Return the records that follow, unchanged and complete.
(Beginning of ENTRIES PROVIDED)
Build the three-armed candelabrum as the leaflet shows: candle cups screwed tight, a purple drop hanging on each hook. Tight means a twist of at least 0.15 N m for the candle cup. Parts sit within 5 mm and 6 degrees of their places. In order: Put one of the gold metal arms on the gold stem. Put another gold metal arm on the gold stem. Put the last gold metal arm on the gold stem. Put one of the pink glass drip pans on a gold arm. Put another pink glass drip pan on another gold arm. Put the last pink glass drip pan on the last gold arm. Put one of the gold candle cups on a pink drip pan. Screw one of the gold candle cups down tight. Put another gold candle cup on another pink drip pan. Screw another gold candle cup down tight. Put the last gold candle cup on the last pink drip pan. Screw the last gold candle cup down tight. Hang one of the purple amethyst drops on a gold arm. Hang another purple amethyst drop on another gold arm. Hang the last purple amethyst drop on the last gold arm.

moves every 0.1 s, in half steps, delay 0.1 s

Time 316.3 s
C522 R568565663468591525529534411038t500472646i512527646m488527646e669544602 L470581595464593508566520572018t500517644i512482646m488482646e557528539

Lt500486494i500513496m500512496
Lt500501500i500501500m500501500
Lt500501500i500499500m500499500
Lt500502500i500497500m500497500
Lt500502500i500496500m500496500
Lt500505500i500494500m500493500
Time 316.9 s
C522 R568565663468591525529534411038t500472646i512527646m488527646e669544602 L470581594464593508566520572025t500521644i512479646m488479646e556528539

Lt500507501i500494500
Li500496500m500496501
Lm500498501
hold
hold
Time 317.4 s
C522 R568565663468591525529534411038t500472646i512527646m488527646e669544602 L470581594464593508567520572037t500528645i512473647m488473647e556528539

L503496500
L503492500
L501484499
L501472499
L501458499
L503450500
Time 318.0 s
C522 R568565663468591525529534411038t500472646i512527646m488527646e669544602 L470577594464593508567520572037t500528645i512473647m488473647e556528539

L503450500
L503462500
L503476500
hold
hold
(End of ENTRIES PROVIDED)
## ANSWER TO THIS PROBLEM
Build the three-armed candelabrum as the leaflet shows: candle cups screwed tight, a purple drop hanging on each hook. Tight means a twist of at least 0.15 N m for the candle cup. Parts sit within 5 mm and 6 degrees of their places. In order: Put one of the gold metal arms on the gold stem. Put another gold metal arm on the gold stem. Put the last gold metal arm on the gold stem. Put one of the pink glass drip pans on a gold arm. Put another pink glass drip pan on another gold arm. Put the last pink glass drip pan on the last gold arm. Put one of the gold candle cups on a pink drip pan. Screw one of the gold candle cups down tight. Put another gold candle cup on another pink drip pan. Screw another gold candle cup down tight. Put the last gold candle cup on the last pink drip pan. Screw the last gold candle cup down tight. Hang one of the purple amethyst drops on a gold arm. Hang another purple amethyst drop on another gold arm. Hang the last purple amethyst drop on the last gold arm.

moves every 0.1 s, in half steps, delay 0.1 s

Time 316.3 s
C522 R568565663468591525529534411038t500472646i512527646m488527646e669544602 L470581595464593508566520572018t500517644i512482646m488482646e557528539

Lt500486494i500513496m500512496
Lt500501500i500501500m500501500
Lt500501500i500499500m500499500
Lt500502500i500497500m500497500
Lt500502500i500496500m500496500
Lt500505500i500494500m500493500
Time 316.9 s
C522 R568565663468591525529534411038t500472646i512527646m488527646e669544602 L470581594464593508566520572025t500521644i512479646m488479646e556528539

Lt500507501i500494500
Li500496500m500496501
Lm500498501
hold
hold
Time 317.4 s
C522 R568565663468591525529534411038t500472646i512527646m488527646e669544602 L470581594464593508567520572037t500528645i512473647m488473647e556528539

L503496500
L503492500
L501484499
L501472499
L501458499
L503450500
Time 318.0 s
C522 R568565663468591525529534411038t500472646i512527646m488527646e669544602 L470577594464593508567520572037t500528645i512473647m488473647e556528539

L503450500
L503462500
L503476500
hold
hold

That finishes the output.